Coming out of silence…

The last day of the course we were able to break out of silence after 10:00 am. Talking again was very overwhelming for me. As much as I wanted to talk to others, it just didn’t go very well. I wanted to say so much but my words just didn’t make much sense. I was just blabbering non-stop. I actually got a pretty bad headache shortly after and my hands were shaky, as if I had had tons of caffeine.
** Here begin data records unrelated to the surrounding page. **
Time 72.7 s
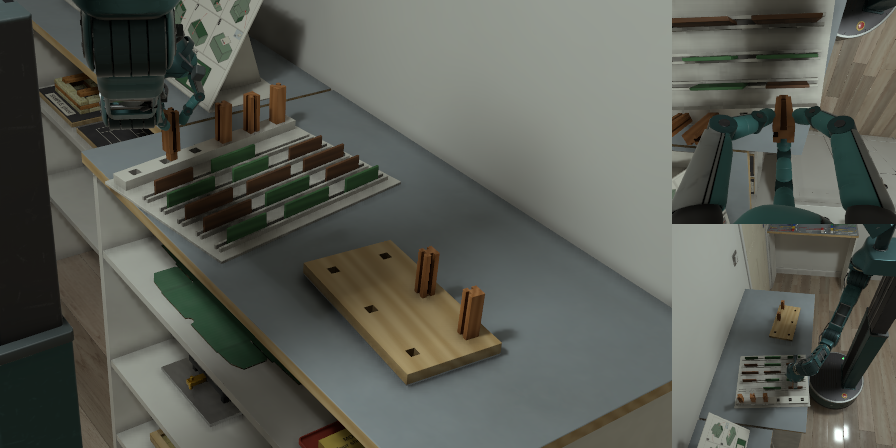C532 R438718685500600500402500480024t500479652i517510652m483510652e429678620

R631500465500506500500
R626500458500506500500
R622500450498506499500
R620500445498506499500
It was great having that last day to connect with the other (foreign) girls as we could all speak English.  We also had quite a few things in common as most of us were travelling long term. The Cambodian women seemed sweet and nice but not many of them could speak English.  A lot of the local women in the course were nuns, it was incredible to see how they could sit and meditate for two hours in a row without even flinching. I met a really great group of ladies including some expats Vicky, Marina, and Ruth and others that were traveling around like me, Ruby, Tiffany, Emma, Maria, and Lucia. After the course almost all of us were heading back to town in Battambang so we hired a couple of tuk-tuk’s to go together. We celebrated our “freedom” by having some of our favorite foods in a couple of great restaurants in town.  The next day I left early in the morning to take my bus back to Bangkok so that I could catch a flight to Laos the following day… but things did not go as planned, read my next post.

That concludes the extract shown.